When I first started studying business psychology I was a naive 17-year-old with a vision of everyone loving their work.
I truly believed that it was possible to shift organizations into places people felt comfortable enough to bring their best selves while feeling rewarded, recognized, and fulfilled. I soon learned that in order to shift an organizational system, it was first necessary to shift the thinking and behaviors of the highest leaders within that system.
Motivating people at the top to change was easier said than done.
After years of hoping, planning, and trying different approaches, I became increasingly convinced it wasn’t possible for humans to change. The more I doubted my original Utopian vision the more empty and jaded I felt. The less fulfilled I was in my work, the more my grip slipped and I was left with little to no sense of hope.
Not only was I unsure I could help others feel fulfilled in their work, I didn’t have a clue of how to do it for myself.
That is when I gave up on life, as I knew it.
I was already going through a divorce and was finalizing the details of Mom’s estate after she had passed, so that meant that some aspects of life were already in a tidy bow, which suggested there was little left to walk away from.
I chose to pause my master’s program, quit my job, sell most of my furniture and put the rest in storage.
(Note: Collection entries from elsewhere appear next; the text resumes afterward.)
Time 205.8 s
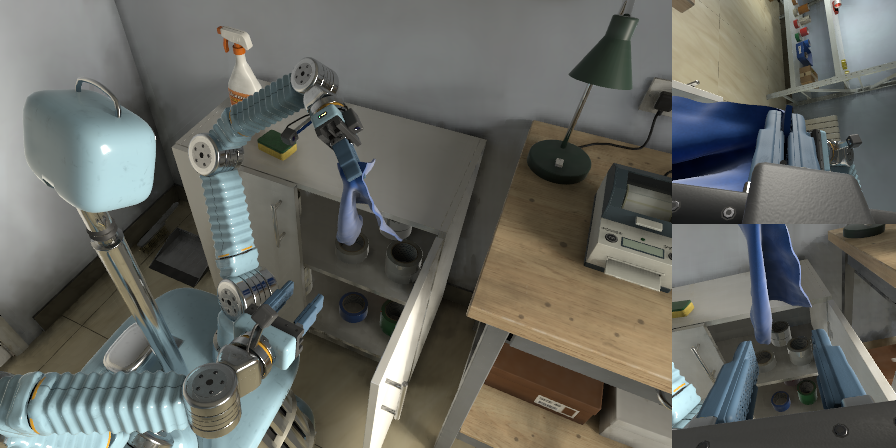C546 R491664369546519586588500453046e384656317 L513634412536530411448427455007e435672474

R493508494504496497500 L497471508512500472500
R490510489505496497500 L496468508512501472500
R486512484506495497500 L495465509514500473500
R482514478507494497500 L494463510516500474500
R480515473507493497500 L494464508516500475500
I bought a one-way ticket to Managua, Nicaragua and figured that somewhere, somehow I may be able to answer my big question: Can people change?
It took over a year of wondering and wandering before I had my big a-ha moment.
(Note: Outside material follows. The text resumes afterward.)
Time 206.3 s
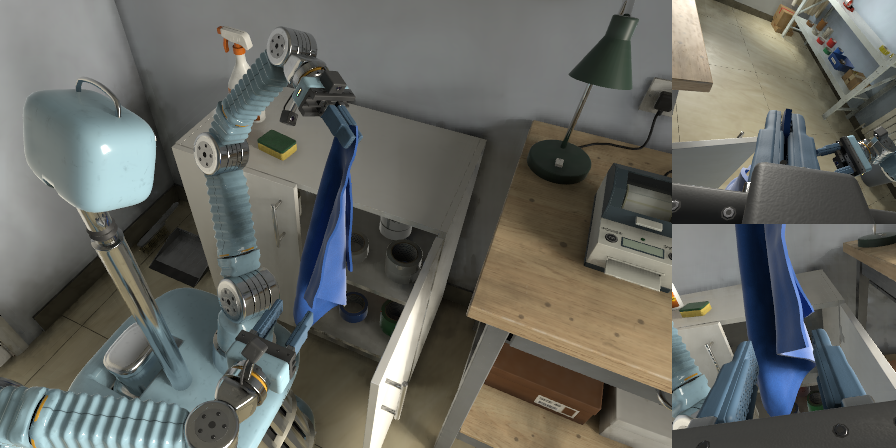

Change is natural. Humans are wired for change, we are doing it ALL the time. What may seem like small choices (what time to wake up in the morning, what to eat for lunch, whether to go to the gym or not, whether to call a friend in need, how to respond to your boss’s 1 am email) are all amounting to how we organize ourselves as we move through life. These small choices adjust over time, amounting to different outcomes for ourselves and those around us. When we are not adjusting these decisions based on intentions, unconscious change starts to unfold – we gain weight, we lose touch with people, we become reactive/defensive or distant/dismissive.
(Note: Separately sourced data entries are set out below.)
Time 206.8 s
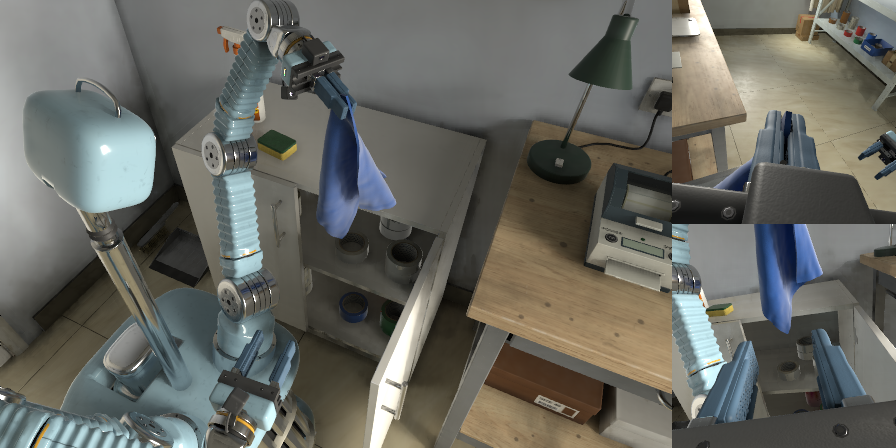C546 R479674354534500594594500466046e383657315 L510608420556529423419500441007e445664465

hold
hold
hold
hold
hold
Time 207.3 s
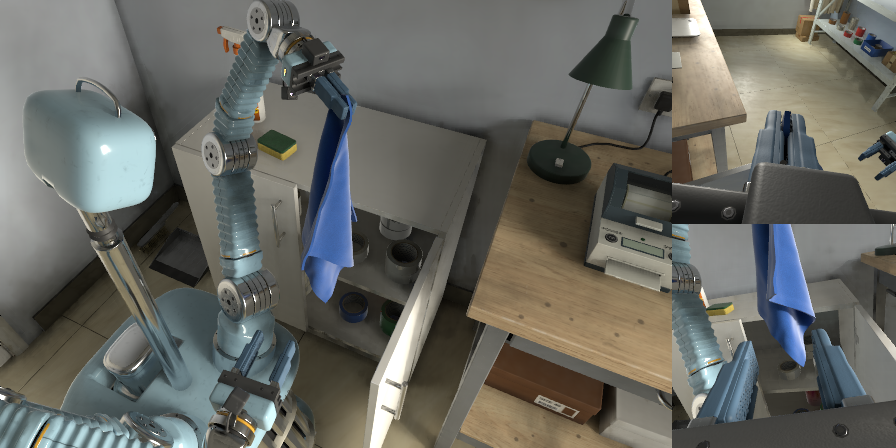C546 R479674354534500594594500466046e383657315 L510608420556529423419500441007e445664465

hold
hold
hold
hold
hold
Unconscious change leads to extended status quo, at best, and more often a downward spiral at various speeds.
Conscious change is the path to a more fulfilling life.
Conscious change is as simple as choosing to smile at the person next to us, using willpower to bite our tongues when we could start an argument, waiting until after a cup of coffee to read email. When we do the little things that may feel hard in the moment but eventually become habit, we are choosing to move from the life we have in the direction of the life we want.
Since the moment I boarded my flight to Managua (and probably long before that), I have devoted my life to learning about change — how it applies to my life and how I can teach others to apply it to theirs. I now have thousands of examples of how change is not only possible, but inevitable. I have been working on a model of change and decision frameworks to make it more simple to move in the direction of our dreams.
I’ve already shared small pieces and essential tools with you in other posts, and in the coming months, I will share more in hopes that it helps you feel like a butterfly in whatever area of life you most want to.